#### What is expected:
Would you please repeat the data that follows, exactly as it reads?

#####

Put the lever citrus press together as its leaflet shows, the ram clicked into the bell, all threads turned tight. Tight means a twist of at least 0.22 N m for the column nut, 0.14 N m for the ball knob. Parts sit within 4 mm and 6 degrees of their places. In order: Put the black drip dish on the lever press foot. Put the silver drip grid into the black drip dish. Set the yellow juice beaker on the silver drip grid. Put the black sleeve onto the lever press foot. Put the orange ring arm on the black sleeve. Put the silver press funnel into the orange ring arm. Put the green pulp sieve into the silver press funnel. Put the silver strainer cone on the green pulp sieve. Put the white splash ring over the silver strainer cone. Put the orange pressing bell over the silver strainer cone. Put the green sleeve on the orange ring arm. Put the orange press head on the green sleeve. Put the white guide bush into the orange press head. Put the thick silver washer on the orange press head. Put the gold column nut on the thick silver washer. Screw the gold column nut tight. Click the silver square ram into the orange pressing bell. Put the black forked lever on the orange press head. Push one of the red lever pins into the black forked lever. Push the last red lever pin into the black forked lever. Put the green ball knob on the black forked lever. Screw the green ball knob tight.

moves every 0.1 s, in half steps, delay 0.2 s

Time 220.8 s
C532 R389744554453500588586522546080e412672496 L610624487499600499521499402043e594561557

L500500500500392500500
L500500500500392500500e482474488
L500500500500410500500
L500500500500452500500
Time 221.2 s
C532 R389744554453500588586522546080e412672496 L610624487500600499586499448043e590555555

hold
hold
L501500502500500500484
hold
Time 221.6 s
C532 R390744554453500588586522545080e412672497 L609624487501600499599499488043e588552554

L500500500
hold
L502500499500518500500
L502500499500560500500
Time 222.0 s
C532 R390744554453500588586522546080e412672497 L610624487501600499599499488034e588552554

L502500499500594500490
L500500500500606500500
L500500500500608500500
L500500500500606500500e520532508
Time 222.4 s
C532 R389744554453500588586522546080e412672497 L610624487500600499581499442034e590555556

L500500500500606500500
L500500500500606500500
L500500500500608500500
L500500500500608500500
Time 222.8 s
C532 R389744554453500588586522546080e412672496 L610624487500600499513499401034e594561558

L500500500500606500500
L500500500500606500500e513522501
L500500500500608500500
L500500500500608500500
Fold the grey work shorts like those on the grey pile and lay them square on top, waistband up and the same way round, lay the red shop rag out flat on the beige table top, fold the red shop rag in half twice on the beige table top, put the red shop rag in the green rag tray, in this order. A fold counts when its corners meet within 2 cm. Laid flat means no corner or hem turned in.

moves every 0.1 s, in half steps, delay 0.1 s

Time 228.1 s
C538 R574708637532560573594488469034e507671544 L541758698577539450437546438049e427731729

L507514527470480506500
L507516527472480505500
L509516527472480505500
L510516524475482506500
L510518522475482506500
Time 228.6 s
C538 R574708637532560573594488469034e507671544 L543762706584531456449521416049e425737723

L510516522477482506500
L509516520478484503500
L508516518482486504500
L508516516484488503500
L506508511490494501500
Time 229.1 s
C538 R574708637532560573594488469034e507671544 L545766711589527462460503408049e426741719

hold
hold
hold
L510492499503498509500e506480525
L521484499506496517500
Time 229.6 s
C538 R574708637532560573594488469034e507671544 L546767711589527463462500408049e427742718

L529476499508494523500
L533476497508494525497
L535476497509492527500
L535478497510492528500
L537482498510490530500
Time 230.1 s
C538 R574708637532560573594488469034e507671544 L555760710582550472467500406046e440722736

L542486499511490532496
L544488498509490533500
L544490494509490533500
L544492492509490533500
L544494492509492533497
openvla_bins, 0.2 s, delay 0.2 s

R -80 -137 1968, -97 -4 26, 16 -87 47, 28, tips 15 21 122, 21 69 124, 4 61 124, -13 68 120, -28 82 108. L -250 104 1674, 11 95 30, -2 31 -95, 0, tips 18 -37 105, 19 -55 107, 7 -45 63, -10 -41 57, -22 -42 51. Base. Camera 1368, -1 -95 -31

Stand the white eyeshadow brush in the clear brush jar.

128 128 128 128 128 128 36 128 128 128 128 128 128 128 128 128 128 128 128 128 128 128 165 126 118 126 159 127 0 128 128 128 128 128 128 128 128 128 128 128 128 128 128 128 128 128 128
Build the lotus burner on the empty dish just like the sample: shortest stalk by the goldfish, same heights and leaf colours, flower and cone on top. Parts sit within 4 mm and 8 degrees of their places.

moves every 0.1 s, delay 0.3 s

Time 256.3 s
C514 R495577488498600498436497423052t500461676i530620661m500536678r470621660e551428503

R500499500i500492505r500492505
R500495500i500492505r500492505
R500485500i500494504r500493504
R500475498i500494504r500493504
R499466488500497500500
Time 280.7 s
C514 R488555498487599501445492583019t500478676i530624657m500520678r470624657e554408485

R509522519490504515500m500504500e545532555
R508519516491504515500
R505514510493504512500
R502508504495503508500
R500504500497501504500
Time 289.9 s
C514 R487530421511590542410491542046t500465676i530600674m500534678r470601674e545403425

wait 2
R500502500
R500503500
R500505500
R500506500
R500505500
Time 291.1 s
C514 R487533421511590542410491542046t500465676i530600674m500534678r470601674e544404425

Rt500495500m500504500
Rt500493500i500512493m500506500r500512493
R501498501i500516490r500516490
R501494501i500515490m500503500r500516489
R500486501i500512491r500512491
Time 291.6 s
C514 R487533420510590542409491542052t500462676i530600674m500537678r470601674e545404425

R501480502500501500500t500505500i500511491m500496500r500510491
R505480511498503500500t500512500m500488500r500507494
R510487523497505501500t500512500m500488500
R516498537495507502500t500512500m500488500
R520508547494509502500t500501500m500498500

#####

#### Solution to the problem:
Put the lever citrus press together as its leaflet shows, the ram clicked into the bell, all threads turned tight. Tight means a twist of at least 0.22 N m for the column nut, 0.14 N m for the ball knob. Parts sit within 4 mm and 6 degrees of their places. In order: Put the black drip dish on the lever press foot. Put the silver drip grid into the black drip dish. Set the yellow juice beaker on the silver drip grid. Put the black sleeve onto the lever press foot. Put the orange ring arm on the black sleeve. Put the silver press funnel into the orange ring arm. Put the green pulp sieve into the silver press funnel. Put the silver strainer cone on the green pulp sieve. Put the white splash ring over the silver strainer cone. Put the orange pressing bell over the silver strainer cone. Put the green sleeve on the orange ring arm. Put the orange press head on the green sleeve. Put the white guide bush into the orange press head. Put the thick silver washer on the orange press head. Put the gold column nut on the thick silver washer. Screw the gold column nut tight. Click the silver square ram into the orange pressing bell. Put the black forked lever on the orange press head. Push one of the red lever pins into the black forked lever. Push the last red lever pin into the black forked lever. Put the green ball knob on the black forked lever. Screw the green ball knob tight.

moves every 0.1 s, in half steps, delay 0.2 s

Time 220.8 s
C532 R389744554453500588586522546080e412672496 L610624487499600499521499402043e594561557

L500500500500392500500
L500500500500392500500e482474488
L500500500500410500500
L500500500500452500500
Time 221.2 s
C532 R389744554453500588586522546080e412672496 L610624487500600499586499448043e590555555

hold
hold
L501500502500500500484
hold
Time 221.6 s
C532 R390744554453500588586522545080e412672497 L609624487501600499599499488043e588552554

L500500500
hold
L502500499500518500500
L502500499500560500500
Time 222.0 s
C532 R390744554453500588586522546080e412672497 L610624487501600499599499488034e588552554

L502500499500594500490
L500500500500606500500
L500500500500608500500
L500500500500606500500e520532508
Time 222.4 s
C532 R389744554453500588586522546080e412672497 L610624487500600499581499442034e590555556

L500500500500606500500
L500500500500606500500
L500500500500608500500
L500500500500608500500
Time 222.8 s
C532 R389744554453500588586522546080e412672496 L610624487500600499513499401034e594561558

L500500500500606500500
L500500500500606500500e513522501
L500500500500608500500
L500500500500608500500
Fold the grey work shorts like those on the grey pile and lay them square on top, waistband up and the same way round, lay the red shop rag out flat on the beige table top, fold the red shop rag in half twice on the beige table top, put the red shop rag in the green rag tray, in this order. A fold counts when its corners meet within 2 cm. Laid flat means no corner or hem turned in.

moves every 0.1 s, in half steps, delay 0.1 s

Time 228.1 s
C538 R574708637532560573594488469034e507671544 L541758698577539450437546438049e427731729

L507514527470480506500
L507516527472480505500
L509516527472480505500
L510516524475482506500
L510518522475482506500
Time 228.6 s
C538 R574708637532560573594488469034e507671544 L543762706584531456449521416049e425737723

L510516522477482506500
L509516520478484503500
L508516518482486504500
L508516516484488503500
L506508511490494501500
Time 229.1 s
C538 R574708637532560573594488469034e507671544 L545766711589527462460503408049e426741719

hold
hold
hold
L510492499503498509500e506480525
L521484499506496517500
Time 229.6 s
C538 R574708637532560573594488469034e507671544 L546767711589527463462500408049e427742718

L529476499508494523500
L533476497508494525497
L535476497509492527500
L535478497510492528500
L537482498510490530500
Time 230.1 s
C538 R574708637532560573594488469034e507671544 L555760710582550472467500406046e440722736

L542486499511490532496
L544488498509490533500
L544490494509490533500
L544492492509490533500
L544494492509492533497
openvla_bins, 0.2 s, delay 0.2 s

R -80 -137 1968, -97 -4 26, 16 -87 47, 28, tips 15 21 122, 21 69 124, 4 61 124, -13 68 120, -28 82 108. L -250 104 1674, 11 95 30, -2 31 -95, 0, tips 18 -37 105, 19 -55 107, 7 -45 63, -10 -41 57, -22 -42 51. Base. Camera 1368, -1 -95 -31

Stand the white eyeshadow brush in the clear brush jar.

128 128 128 128 128 128 36 128 128 128 128 128 128 128 128 128 128 128 128 128 128 128 165 126 118 126 159 127 0 128 128 128 128 128 128 128 128 128 128 128 128 128 128 128 128 128 128
Build the lotus burner on the empty dish just like the sample: shortest stalk by the goldfish, same heights and leaf colours, flower and cone on top. Parts sit within 4 mm and 8 degrees of their places.

moves every 0.1 s, delay 0.3 s

Time 256.3 s
C514 R495577488498600498436497423052t500461676i530620661m500536678r470621660e551428503

R500499500i500492505r500492505
R500495500i500492505r500492505
R500485500i500494504r500493504
R500475498i500494504r500493504
R499466488500497500500
Time 280.7 s
C514 R488555498487599501445492583019t500478676i530624657m500520678r470624657e554408485

R509522519490504515500m500504500e545532555
R508519516491504515500
R505514510493504512500
R502508504495503508500
R500504500497501504500
Time 289.9 s
C514 R487530421511590542410491542046t500465676i530600674m500534678r470601674e545403425

wait 2
R500502500
R500503500
R500505500
R500506500
R500505500
Time 291.1 s
C514 R487533421511590542410491542046t500465676i530600674m500534678r470601674e544404425

Rt500495500m500504500
Rt500493500i500512493m500506500r500512493
R501498501i500516490r500516490
R501494501i500515490m500503500r500516489
R500486501i500512491r500512491
Time 291.6 s
C514 R487533420510590542409491542052t500462676i530600674m500537678r470601674e545404425

R501480502500501500500t500505500i500511491m500496500r500510491
R505480511498503500500t500512500m500488500r500507494
R510487523497505501500t500512500m500488500
R516498537495507502500t500512500m500488500
R520508547494509502500t500501500m500498500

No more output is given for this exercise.